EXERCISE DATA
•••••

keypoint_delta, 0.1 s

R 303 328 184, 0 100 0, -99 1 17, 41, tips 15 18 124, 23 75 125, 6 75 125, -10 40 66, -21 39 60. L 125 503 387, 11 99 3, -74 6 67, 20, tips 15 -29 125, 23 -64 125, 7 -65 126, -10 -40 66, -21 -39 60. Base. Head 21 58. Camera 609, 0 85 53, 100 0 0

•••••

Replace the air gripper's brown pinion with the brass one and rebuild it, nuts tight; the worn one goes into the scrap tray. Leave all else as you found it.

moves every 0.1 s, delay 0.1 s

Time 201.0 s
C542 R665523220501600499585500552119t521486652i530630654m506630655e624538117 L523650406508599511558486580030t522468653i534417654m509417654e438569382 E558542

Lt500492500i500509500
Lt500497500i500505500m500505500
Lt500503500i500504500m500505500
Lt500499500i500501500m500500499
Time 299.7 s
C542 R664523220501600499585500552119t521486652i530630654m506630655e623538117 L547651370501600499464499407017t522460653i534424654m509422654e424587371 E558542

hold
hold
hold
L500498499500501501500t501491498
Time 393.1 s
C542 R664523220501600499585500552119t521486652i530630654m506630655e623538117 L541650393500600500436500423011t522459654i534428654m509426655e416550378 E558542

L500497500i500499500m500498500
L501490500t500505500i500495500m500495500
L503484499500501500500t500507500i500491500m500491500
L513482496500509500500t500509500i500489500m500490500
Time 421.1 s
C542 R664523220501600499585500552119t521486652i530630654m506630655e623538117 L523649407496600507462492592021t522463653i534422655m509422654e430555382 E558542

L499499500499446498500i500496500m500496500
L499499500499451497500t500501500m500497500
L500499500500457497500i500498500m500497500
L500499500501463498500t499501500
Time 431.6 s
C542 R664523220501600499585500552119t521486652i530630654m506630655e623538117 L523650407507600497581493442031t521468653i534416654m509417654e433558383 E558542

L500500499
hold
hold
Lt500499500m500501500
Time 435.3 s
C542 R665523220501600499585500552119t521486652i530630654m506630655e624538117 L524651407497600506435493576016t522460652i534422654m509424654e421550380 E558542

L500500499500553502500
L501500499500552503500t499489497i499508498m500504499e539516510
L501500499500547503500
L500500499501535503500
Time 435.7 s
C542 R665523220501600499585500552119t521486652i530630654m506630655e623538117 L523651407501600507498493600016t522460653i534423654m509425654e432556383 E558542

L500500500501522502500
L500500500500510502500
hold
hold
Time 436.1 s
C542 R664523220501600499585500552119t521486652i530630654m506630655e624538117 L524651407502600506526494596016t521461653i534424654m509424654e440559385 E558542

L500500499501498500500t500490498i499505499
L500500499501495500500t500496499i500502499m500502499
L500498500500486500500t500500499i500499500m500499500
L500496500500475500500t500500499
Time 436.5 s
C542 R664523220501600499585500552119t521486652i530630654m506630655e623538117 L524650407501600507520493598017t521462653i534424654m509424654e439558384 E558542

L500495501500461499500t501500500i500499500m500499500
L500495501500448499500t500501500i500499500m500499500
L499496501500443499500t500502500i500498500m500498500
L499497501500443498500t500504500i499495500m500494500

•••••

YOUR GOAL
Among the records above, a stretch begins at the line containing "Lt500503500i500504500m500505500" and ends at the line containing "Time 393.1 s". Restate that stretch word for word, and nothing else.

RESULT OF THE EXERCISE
Lt500503500i500504500m500505500
Lt500499500i500501500m500500499
Time 299.7 s
C542 R664523220501600499585500552119t521486652i530630654m506630655e623538117 L547651370501600499464499407017t522460653i534424654m509422654e424587371 E558542

hold
hold
hold
L500498499500501501500t501491498
Time 393.1 s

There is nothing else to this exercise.